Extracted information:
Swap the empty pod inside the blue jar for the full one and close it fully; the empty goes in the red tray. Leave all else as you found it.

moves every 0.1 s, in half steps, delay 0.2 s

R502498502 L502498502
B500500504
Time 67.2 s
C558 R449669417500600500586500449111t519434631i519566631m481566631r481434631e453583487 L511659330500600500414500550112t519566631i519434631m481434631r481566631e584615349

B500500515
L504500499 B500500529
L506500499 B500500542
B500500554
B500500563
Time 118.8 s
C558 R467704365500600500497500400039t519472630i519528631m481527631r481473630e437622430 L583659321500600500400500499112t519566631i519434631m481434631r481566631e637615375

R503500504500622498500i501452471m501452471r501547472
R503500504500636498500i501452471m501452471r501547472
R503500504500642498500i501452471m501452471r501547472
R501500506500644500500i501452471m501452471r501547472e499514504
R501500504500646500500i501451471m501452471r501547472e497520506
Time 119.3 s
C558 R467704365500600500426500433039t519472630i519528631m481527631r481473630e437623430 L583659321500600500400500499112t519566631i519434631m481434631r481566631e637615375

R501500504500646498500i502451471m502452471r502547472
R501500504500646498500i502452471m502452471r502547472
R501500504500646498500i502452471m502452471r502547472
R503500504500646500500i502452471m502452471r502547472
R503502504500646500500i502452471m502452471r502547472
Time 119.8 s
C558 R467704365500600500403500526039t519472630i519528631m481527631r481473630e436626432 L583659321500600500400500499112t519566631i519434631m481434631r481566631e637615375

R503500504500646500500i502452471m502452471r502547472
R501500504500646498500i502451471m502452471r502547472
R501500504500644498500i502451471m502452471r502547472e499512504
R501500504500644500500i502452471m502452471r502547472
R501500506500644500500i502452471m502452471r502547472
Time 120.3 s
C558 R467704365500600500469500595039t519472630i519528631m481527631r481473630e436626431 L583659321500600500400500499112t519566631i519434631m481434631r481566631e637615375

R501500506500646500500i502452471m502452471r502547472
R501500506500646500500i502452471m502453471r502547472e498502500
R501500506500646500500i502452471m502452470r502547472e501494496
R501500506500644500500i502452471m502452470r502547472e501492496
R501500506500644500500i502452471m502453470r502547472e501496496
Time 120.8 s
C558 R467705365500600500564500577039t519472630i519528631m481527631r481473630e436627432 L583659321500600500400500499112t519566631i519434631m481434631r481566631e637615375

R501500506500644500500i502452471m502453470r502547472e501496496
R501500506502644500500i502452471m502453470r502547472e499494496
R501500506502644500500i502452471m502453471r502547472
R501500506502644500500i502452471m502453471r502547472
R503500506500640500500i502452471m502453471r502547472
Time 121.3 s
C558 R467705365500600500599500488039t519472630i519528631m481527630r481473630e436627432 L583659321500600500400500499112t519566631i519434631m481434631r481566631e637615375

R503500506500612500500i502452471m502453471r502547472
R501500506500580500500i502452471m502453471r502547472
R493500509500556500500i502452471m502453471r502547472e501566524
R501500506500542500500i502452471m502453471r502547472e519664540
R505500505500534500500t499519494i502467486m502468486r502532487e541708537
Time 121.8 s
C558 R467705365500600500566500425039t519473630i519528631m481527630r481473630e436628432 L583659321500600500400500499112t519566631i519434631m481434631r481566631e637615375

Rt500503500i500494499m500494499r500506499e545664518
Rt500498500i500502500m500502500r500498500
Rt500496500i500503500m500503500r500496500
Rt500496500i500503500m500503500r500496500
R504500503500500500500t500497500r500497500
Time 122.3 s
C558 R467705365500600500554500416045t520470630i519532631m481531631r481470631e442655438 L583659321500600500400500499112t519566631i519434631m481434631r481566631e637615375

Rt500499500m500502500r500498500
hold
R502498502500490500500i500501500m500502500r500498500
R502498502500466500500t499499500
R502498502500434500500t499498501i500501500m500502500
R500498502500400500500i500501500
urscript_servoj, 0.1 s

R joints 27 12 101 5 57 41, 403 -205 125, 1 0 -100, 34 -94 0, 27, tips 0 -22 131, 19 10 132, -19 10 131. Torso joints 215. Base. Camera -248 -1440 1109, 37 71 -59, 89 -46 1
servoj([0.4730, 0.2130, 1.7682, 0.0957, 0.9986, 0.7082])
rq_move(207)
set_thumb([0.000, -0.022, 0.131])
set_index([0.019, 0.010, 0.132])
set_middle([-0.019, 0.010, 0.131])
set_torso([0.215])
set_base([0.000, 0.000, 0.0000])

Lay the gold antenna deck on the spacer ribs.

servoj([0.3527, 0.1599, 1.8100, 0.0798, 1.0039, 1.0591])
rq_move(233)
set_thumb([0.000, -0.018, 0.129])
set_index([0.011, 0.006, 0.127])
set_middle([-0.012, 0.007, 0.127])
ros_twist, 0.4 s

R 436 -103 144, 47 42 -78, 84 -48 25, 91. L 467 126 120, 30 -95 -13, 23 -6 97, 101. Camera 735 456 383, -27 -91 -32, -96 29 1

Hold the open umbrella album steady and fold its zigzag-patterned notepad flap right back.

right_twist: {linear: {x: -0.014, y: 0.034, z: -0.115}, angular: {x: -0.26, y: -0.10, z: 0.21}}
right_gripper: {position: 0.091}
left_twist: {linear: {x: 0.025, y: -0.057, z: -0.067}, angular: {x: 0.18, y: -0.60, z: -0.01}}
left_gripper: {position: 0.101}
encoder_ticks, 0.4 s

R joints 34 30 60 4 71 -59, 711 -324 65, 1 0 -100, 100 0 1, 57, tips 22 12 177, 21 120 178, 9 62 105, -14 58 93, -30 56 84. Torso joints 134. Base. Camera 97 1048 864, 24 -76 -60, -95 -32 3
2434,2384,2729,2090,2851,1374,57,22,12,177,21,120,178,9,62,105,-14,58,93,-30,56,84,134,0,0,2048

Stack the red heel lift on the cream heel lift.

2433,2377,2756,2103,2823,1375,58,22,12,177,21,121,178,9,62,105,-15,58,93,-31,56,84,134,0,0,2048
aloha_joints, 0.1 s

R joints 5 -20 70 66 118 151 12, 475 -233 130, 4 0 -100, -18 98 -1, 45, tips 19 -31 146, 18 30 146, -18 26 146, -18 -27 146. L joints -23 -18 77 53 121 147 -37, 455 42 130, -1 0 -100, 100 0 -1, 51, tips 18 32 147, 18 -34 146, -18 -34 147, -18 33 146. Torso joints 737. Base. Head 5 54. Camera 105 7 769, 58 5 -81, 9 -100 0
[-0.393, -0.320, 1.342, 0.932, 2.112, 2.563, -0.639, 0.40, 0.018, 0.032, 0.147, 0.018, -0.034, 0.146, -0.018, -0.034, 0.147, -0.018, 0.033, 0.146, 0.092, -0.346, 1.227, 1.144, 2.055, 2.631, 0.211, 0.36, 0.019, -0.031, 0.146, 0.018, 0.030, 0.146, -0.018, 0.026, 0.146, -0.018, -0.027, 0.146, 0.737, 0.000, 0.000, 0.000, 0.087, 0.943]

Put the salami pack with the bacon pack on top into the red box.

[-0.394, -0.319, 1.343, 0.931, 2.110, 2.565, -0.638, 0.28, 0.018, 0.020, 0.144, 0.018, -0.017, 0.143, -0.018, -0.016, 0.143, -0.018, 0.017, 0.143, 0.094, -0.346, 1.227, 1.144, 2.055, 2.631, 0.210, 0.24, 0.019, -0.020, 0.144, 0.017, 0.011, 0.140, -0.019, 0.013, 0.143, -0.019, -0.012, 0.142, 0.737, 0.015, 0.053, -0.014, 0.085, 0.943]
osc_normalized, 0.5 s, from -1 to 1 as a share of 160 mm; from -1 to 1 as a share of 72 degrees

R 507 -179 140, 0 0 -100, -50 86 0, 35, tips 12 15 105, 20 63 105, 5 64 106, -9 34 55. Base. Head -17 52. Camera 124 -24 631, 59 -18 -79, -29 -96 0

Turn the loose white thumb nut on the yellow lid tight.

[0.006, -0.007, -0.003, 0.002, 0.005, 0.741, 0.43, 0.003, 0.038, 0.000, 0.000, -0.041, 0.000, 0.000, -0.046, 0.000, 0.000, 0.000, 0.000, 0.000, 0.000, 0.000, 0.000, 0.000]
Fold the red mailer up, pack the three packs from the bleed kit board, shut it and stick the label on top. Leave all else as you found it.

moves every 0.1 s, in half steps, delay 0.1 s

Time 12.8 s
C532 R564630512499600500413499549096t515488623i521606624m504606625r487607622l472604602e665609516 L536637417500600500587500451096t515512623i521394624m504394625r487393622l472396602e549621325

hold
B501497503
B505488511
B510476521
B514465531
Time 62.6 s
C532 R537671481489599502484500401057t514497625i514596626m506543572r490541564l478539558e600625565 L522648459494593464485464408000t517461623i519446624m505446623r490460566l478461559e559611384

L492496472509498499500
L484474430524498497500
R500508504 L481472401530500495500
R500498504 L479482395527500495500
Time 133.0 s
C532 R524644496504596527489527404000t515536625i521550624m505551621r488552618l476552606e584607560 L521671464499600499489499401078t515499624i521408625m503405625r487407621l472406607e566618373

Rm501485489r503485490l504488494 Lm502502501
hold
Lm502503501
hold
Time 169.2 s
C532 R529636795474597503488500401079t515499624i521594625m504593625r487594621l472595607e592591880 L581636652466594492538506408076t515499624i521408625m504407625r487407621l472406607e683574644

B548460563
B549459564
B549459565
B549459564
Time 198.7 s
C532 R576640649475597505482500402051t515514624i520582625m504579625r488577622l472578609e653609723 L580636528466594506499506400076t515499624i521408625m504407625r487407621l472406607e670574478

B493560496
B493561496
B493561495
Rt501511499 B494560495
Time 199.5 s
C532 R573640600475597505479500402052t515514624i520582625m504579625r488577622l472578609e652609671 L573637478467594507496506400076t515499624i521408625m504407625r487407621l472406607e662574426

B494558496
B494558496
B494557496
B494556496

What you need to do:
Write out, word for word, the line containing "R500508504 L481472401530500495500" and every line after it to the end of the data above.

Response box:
R500508504 L481472401530500495500
R500498504 L479482395527500495500
Time 133.0 s
C532 R524644496504596527489527404000t515536625i521550624m505551621r488552618l476552606e584607560 L521671464499600499489499401078t515499624i521408625m503405625r487407621l472406607e566618373

Rm501485489r503485490l504488494 Lm502502501
hold
Lm502503501
hold
Time 169.2 s
C532 R529636795474597503488500401079t515499624i521594625m504593625r487594621l472595607e592591880 L581636652466594492538506408076t515499624i521408625m504407625r487407621l472406607e683574644

B548460563
B549459564
B549459565
B549459564
Time 198.7 s
C532 R576640649475597505482500402051t515514624i520582625m504579625r488577622l472578609e653609723 L580636528466594506499506400076t515499624i521408625m504407625r487407621l472406607e670574478

B493560496
B493561496
B493561495
Rt501511499 B494560495
Time 199.5 s
C532 R573640600475597505479500402052t515514624i520582625m504579625r488577622l472578609e652609671 L573637478467594507496506400076t515499624i521408625m504407625r487407621l472406607e662574426

B494558496
B494558496
B494557496
B494556496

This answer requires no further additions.